3. Paragraphs 1 and 2 shall not apply to the extent that processing is necessary:
a) for exercising the right of freedom of expression and information;
b) for compliance with a legal obligation which requires processing by Union or Member State law to which the controller is subject or for the performance of a task carried out in the public interest or in the exercise of official authority vested in the controller;
c) for reasons of public interest in the area of public health in accordance with points (h) and (i) of Article 9(2) as well as Article 9(3);
d) for archiving purposes in the public interest, scientific or historical research purposes or statistical purposes in accordance with Article 89(1) in so far as the right referred to in paragraph 1 is likely to render impossible or seriously impair the achievement of the objectives of that processing; or
e) for the establishment, exercise or defense of legal claims.”

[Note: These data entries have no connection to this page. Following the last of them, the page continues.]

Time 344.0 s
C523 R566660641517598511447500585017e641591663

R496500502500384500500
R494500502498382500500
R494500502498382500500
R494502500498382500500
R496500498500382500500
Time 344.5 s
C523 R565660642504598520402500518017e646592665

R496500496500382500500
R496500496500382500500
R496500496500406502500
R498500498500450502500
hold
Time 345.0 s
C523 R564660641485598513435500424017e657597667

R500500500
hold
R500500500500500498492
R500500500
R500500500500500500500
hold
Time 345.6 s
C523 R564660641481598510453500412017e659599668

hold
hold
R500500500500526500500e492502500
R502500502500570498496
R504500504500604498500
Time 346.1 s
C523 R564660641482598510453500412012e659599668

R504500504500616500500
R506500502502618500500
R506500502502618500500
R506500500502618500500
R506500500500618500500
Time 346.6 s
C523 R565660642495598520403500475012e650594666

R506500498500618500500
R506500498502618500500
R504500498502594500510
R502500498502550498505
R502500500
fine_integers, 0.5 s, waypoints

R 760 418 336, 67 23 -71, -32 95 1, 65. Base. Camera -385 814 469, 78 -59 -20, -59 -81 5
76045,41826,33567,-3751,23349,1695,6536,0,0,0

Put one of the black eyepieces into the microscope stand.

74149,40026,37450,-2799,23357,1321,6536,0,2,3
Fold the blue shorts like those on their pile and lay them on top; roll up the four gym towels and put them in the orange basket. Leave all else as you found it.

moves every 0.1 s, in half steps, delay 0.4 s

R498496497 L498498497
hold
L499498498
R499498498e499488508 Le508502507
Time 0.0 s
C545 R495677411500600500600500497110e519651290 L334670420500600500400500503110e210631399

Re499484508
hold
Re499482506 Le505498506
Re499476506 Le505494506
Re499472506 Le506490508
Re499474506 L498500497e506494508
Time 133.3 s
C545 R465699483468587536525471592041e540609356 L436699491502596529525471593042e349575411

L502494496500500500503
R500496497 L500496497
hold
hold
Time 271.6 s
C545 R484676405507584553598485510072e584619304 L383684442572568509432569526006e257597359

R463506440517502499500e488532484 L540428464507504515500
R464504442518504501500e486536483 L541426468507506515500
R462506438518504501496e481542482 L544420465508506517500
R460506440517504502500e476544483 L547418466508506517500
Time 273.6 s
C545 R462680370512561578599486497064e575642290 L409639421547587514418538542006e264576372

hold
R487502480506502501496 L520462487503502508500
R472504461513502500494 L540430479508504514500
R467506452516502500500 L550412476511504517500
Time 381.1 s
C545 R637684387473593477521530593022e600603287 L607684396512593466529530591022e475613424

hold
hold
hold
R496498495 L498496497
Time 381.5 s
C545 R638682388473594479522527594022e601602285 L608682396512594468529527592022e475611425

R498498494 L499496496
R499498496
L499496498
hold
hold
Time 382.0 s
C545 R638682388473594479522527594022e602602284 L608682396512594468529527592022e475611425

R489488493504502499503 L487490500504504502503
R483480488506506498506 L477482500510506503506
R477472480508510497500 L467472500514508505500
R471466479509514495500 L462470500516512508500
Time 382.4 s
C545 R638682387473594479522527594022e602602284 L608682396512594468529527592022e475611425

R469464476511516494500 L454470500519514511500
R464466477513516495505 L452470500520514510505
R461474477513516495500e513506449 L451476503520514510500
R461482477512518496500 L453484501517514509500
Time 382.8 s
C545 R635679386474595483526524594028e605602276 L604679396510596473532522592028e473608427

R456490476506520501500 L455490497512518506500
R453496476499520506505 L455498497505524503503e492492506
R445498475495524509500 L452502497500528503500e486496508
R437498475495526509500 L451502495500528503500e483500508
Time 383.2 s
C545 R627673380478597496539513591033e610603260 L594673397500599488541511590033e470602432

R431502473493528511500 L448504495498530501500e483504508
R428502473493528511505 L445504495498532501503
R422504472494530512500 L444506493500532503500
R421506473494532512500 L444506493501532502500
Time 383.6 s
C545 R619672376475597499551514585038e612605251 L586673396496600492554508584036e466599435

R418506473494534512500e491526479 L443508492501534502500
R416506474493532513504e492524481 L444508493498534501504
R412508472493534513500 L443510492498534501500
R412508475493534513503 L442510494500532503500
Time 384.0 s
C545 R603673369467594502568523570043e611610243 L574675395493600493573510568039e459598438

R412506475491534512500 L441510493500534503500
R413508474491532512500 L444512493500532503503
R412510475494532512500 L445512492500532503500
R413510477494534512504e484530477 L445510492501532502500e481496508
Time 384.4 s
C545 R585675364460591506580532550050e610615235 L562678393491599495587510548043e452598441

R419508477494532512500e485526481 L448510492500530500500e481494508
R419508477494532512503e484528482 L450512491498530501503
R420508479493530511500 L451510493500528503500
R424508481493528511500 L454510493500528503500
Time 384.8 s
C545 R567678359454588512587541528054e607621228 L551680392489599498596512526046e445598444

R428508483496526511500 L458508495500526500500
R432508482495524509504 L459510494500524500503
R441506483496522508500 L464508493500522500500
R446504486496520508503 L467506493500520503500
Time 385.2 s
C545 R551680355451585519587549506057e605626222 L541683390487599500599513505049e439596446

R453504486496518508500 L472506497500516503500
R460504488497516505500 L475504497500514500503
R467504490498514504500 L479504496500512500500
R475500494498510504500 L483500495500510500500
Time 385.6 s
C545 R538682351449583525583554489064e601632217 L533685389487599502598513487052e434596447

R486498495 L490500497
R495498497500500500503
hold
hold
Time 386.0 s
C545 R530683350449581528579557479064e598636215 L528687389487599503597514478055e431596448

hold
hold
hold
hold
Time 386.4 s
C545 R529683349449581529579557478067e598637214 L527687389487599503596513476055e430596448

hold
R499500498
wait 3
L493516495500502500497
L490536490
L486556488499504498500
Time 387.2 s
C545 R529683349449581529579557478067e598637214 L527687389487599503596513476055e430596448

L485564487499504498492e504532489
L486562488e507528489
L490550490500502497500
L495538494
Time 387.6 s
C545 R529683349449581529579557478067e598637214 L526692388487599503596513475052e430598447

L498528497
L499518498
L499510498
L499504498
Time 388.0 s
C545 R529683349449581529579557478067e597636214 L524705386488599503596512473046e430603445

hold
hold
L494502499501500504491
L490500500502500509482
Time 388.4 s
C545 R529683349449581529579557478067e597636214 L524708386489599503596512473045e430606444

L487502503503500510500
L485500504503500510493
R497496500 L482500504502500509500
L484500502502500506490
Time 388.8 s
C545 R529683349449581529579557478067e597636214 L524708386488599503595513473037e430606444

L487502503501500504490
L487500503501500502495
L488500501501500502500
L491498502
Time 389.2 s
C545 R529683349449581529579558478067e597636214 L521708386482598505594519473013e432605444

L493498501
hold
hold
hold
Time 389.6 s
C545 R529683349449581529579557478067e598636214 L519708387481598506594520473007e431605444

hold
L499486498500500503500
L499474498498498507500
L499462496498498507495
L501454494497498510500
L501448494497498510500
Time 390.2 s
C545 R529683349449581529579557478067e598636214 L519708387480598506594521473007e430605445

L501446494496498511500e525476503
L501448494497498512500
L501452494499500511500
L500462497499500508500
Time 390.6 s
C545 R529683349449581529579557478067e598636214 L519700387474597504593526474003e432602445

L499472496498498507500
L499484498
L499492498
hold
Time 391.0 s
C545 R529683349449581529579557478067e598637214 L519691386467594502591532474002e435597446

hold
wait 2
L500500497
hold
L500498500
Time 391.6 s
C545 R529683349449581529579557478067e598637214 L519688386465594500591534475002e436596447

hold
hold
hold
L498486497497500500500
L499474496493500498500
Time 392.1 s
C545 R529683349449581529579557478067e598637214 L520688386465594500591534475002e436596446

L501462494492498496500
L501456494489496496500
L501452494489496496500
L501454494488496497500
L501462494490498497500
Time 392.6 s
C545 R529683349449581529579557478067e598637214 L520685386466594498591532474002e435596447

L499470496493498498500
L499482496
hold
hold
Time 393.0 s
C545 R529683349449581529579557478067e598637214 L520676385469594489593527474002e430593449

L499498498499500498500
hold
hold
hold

In Turkey, it is regulated in Article 7/1 of the KVKK:
“Everyone has the right to demand the protection of their personal data. This right includes being informed about personal data concerning oneself, accessing this data, requesting the correction or deletion of this data, and learning whether this data is being used for its intended purposes. Personal data can only be processed in cases stipulated by law or with the explicit consent of the individual. The principles and procedures for the protection of personal data are regulated by law.”
Although the right to be forgotten was not historically recognized as a legitimate right, its importance has been understood with the evolving technology and digital platforms, and it has become subject to many disputes and court decisions today. One such example is the Constitutional Court’s Decision on Application No. 2013/5653 and N.B.B. Application dated March 3, 2016; in this decision, the applicant requested the deletion of archive records of news articles published years ago about their alleged drug use on a newspaper’s website. The Constitutional Court considered certain criteria and concluded that the relevant news had damaged the applicant’s reputation:
“As of the application date, it is evident that the news in question relates to an event that occurred approximately fourteen years ago and thus has lost its relevance. It cannot be said that it is necessary for a news article regarding drug use for statistical or scientific purposes to be easily accessible on the Internet. In this context, it is evident that the accessibility of news published on the Internet regarding the applicant, who does not have a political or media personality, damages the applicant’s reputation in terms of public interest.”
In essence, the Constitutional Court analyzed the news article and the applicant’s right to be forgotten, conducting a benefit/harm analysis, and consequently decided that the applicant’s reputation had been damaged. This decision serves as a guiding principle in this regard.
Even though the protection of personal data and the right to be forgotten do not have sufficient legal safeguards as of now, these rights, aimed at preserving human dignity and values, are indispensable for individuals to maintain their private lives within the framework of the trust and justice required by a democratic state.